LONDON -- Stock index futures at 7 a.m. EDT indicated that the Dow Jones Industrial Average (^DJI 0.76%) may open down by 0.28% this morning, while the S&P 500 (^GSPC 1.29%) may open 0.33% lower.

European markets edged lower this morning as investors reacted to several downbeat earnings reports and turned cautious ahead of today's U.S. GDP data, due at 8.30 a.m. EDT. Consensus forecasts suggested that U.S. GDP may have risen by 3% during the first quarter of the year on an annualized basis, after rising by 0.4% in the final quarter of 2012. Today's other main economic report was April's University of Michigan consumer sentiment survey, which was due at 9.55 a.m. and was expected to show a slight rise in consumer sentiment to 74.0, up from 72.3 in March.

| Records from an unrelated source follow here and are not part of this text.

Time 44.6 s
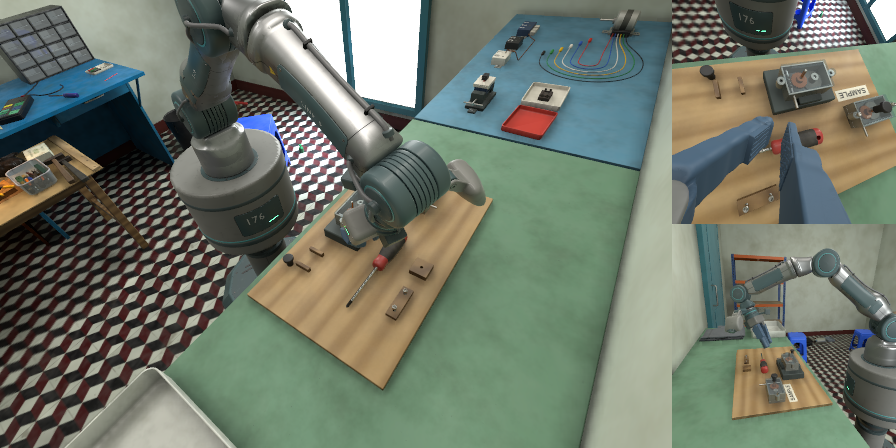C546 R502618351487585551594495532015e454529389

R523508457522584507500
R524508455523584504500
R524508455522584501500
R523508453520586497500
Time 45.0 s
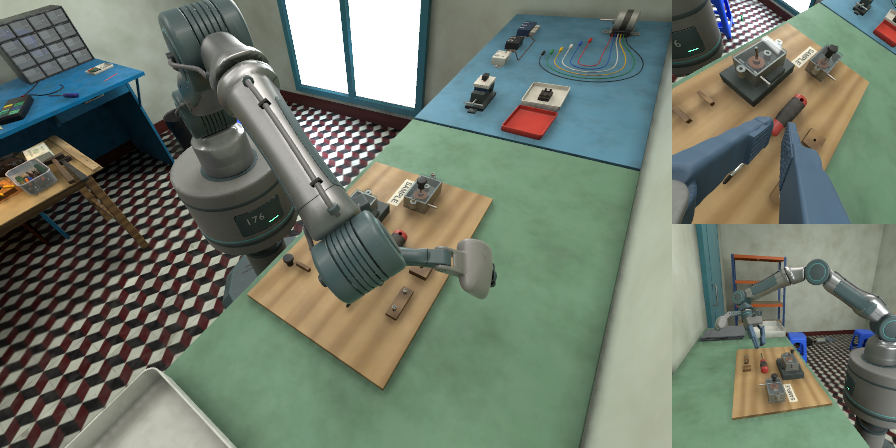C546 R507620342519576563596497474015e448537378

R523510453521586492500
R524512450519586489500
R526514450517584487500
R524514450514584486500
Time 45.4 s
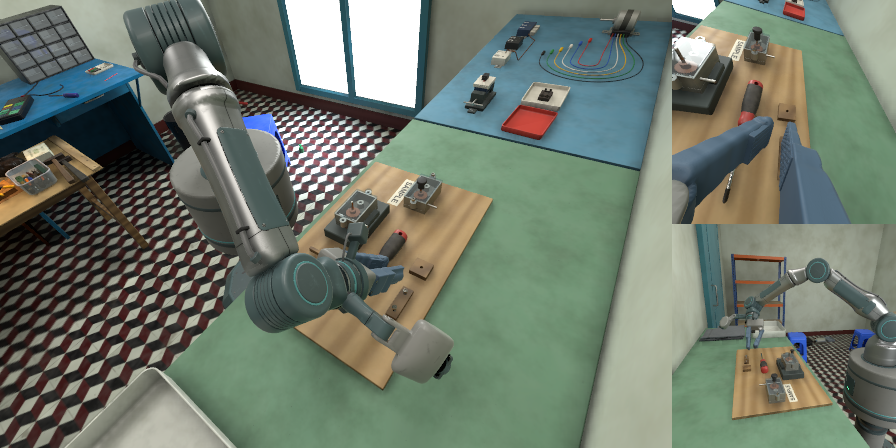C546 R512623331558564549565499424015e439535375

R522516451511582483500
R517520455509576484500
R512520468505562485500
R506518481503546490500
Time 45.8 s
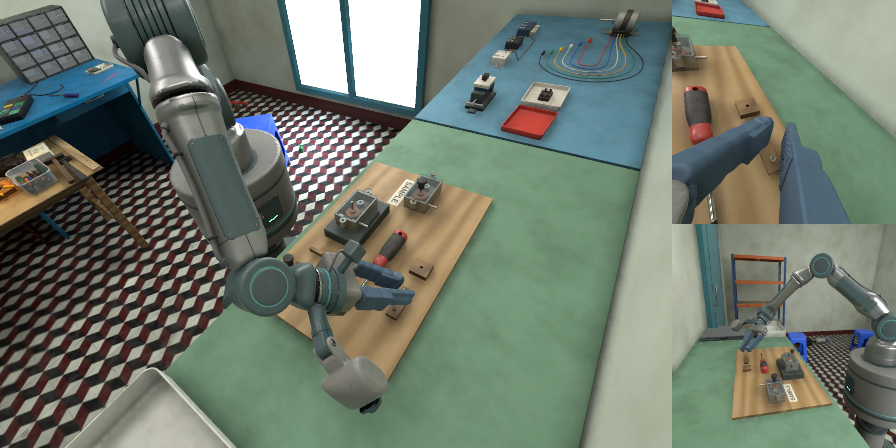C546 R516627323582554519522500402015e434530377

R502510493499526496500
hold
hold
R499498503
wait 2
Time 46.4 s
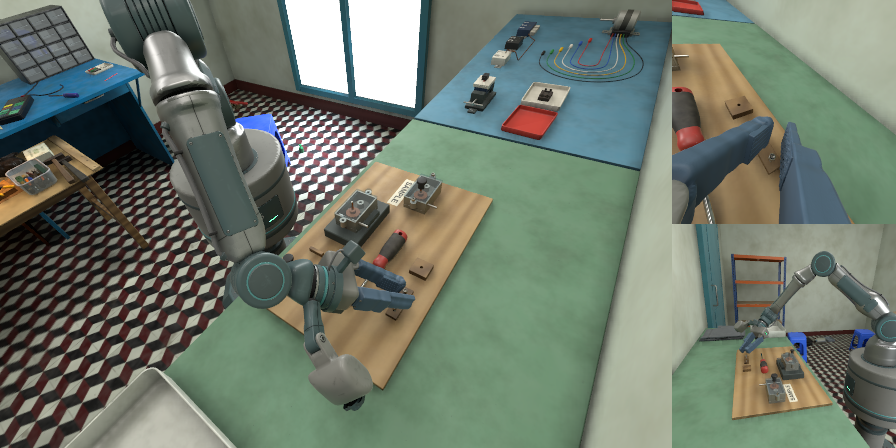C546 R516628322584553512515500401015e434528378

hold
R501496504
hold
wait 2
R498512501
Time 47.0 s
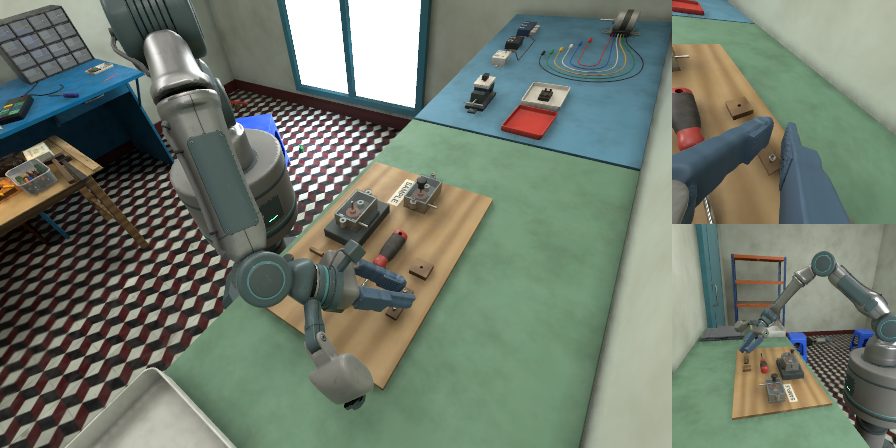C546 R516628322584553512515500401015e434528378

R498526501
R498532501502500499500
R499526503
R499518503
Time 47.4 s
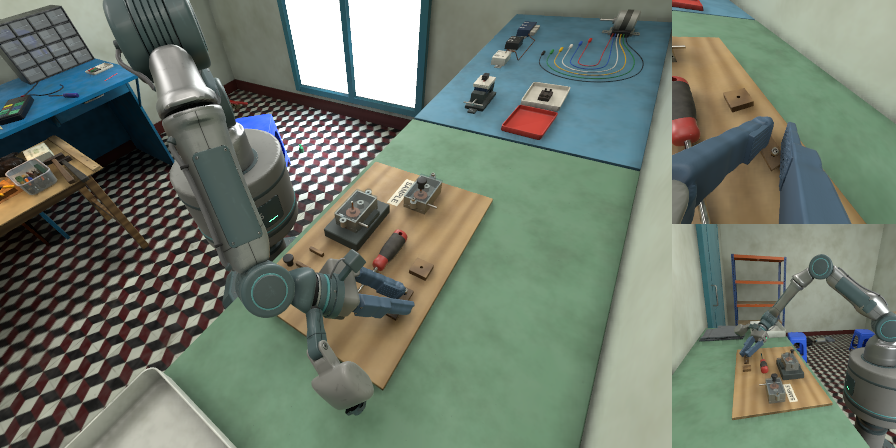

Companies due to report earnings before the opening bell this morning included Chevron, Burger King and Goodyear Tire. Forest products company Weyerhaeuser reported a 351% increase in first-quarter net earnings to $144 million or $0.26 per share, up from $41 million and $0.08 per share for the same period last year. Tyco International said that it would take a $124 million charge on its first-quarter earnings, much of it related to an environmental issue at a Wisconsin plant. The charge caused quarterly earnings to fall to $0.16 per share, down from $0.29 per share for the same period last year.

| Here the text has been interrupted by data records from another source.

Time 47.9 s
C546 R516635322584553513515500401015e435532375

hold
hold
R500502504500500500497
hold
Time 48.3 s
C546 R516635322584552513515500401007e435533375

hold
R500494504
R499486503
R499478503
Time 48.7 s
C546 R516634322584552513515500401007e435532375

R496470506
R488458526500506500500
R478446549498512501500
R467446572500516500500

Several major Nasdaq stocks could be actively traded when markets open this morning. Amazon fell 3.2% in German trading this morning, after the retailer said that earnings for the second quarter would fall within a range from an operating loss of $340 million to a profit of $10 million, substantially below analysts' average forecast for a profit of $165 million. Expedia slid 5.3% in after-hours trading last night, after the online travel firm's CFO said that increased competition for its Hotwire travel website meant that earnings would be $20 million to $30 million lower than expected in 2013. Completing our trio of falling Nasdaq stocks, Starbucks' share price fell by 3% in German trading this morning, after it missed revenue expectations in its latest quarterly results. CEOTroy Alstead told Bloomberg that "Europe continues to be just a challenging place for us."